Currently, there are the following settings for the Open Office Wrapper Service:
Port – It’s the port on which the service will listen for requests. By default, it is 6543.
ProcessName – The name of the OpenOffice process (used when searching the process list to see if OO is alive). When you start OpenOffice in headless mode, it is soffice.bin (instead of soffice.exe).
PathToOpenOffice – Self-explanatory, eh? If you have installed OpenOffice on a path other than the default, you should change this setting (the default path is c:\Program Files\OpenOffice.org 2.4\program\soffice.exe; on x64 machines, add (x86) after Program Files).
SecondsIdleAllowed – When a conversion request is submitted, OpenOfficeController checks if OO is running in the background, and if not, starts soffice.exe in headless mode. By default, if no new request is made in 60 seconds, the OpenOffice process will be killed.
CheckIntervalInSeconds – The interval in which the service evaluates OpenOffice usage (bound to the previous setting). By default, it is 30 seconds.
RequestTimeoutInSeconds – The time in which a response is expected from OpenOffice. If the item stays in the queue for too long or OpenOffice gets too big a file for processing, a Timeout Exception will be thrown. The default wait is 30 seconds.
I would like to mention once again that the Windows Service I wrote is only there to provide a security context and serve as a bridge to OpenOfficeWrapper.dll that implements the main stuff when it comes to communicating with OpenOffice. If you wish, you can directly reference OpenOfficeWrapper.dll and perform PDF conversions in-process, but you must be sure that your application will be run with sufficient security privileges! In my testing, the conversion was successful only if I run the application under an account that belonged to the Administrator group.
Also, you could run into trouble when trying to run OpenOfficeWrapper on x64 versions of Windows. I’ve had tons of trouble trying to get my Web Application to convert PDF by using the OpenOfficeWrapper in process on a Windows 2003 x64 machine. So, if you really do not need to have everything in your application’s process, leave the code that wraps OpenOffice separated, and use it through a Windows Service.

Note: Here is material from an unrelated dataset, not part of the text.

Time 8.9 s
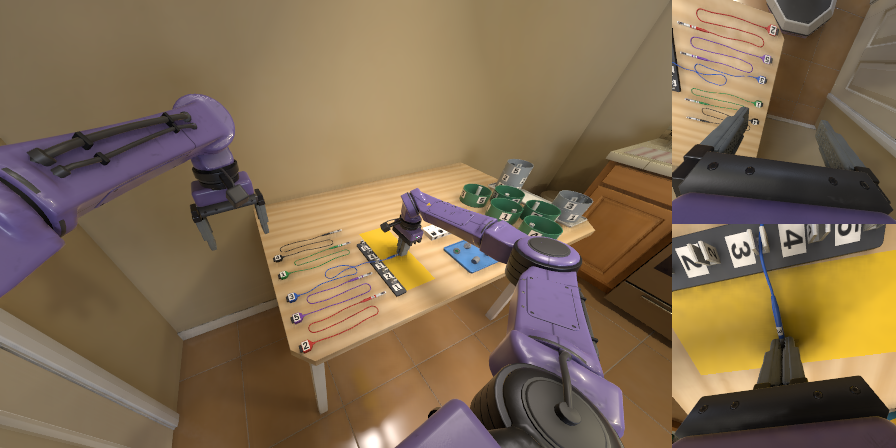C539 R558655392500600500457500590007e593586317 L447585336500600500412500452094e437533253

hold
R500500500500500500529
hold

Words of warnings and words of thanks
To me, the documentation of OpenOffice is terrible. OK, I could be another C# "quasi-developer" who finds it easier to look at examples than to crawl through bunch of Wiki pages, diagrams, and forum posts just to get a couple lines of code that opens a document. But, for me - after an absolute champion of useless information, unrelated links, and broken searches in the MSDN - the OO developer portal is one more example of how you do not want your documentation to be organized. From what I’ve seen, OpenOffice is a great product considering the cost ($0), and it is a shame that I can’t say the same for its documentation.
On the other hand, posts of server users on the OOoForum are really helpful; I would specifically like to thank LarsB, tcedi, and DannyB. Most of the conversion code in ConvertToPDF.cs is taken from LarsB’s Commandline PDF convertor; so, thank you man – I hope you’ll continue to post useful snippets.
With this article, I aimed at a simple goal – to provide an easy-to-follow, free, and versatile solution for converting documents to PDF by using C#. I am aware that there are technically more robust solutions, but I do not know any of them that’s free. If you know – please post it in the comments section along with an impression of this article.
- January 8th, 2009 - Added references.
- July 22nd, 2008 - Initial version of the article.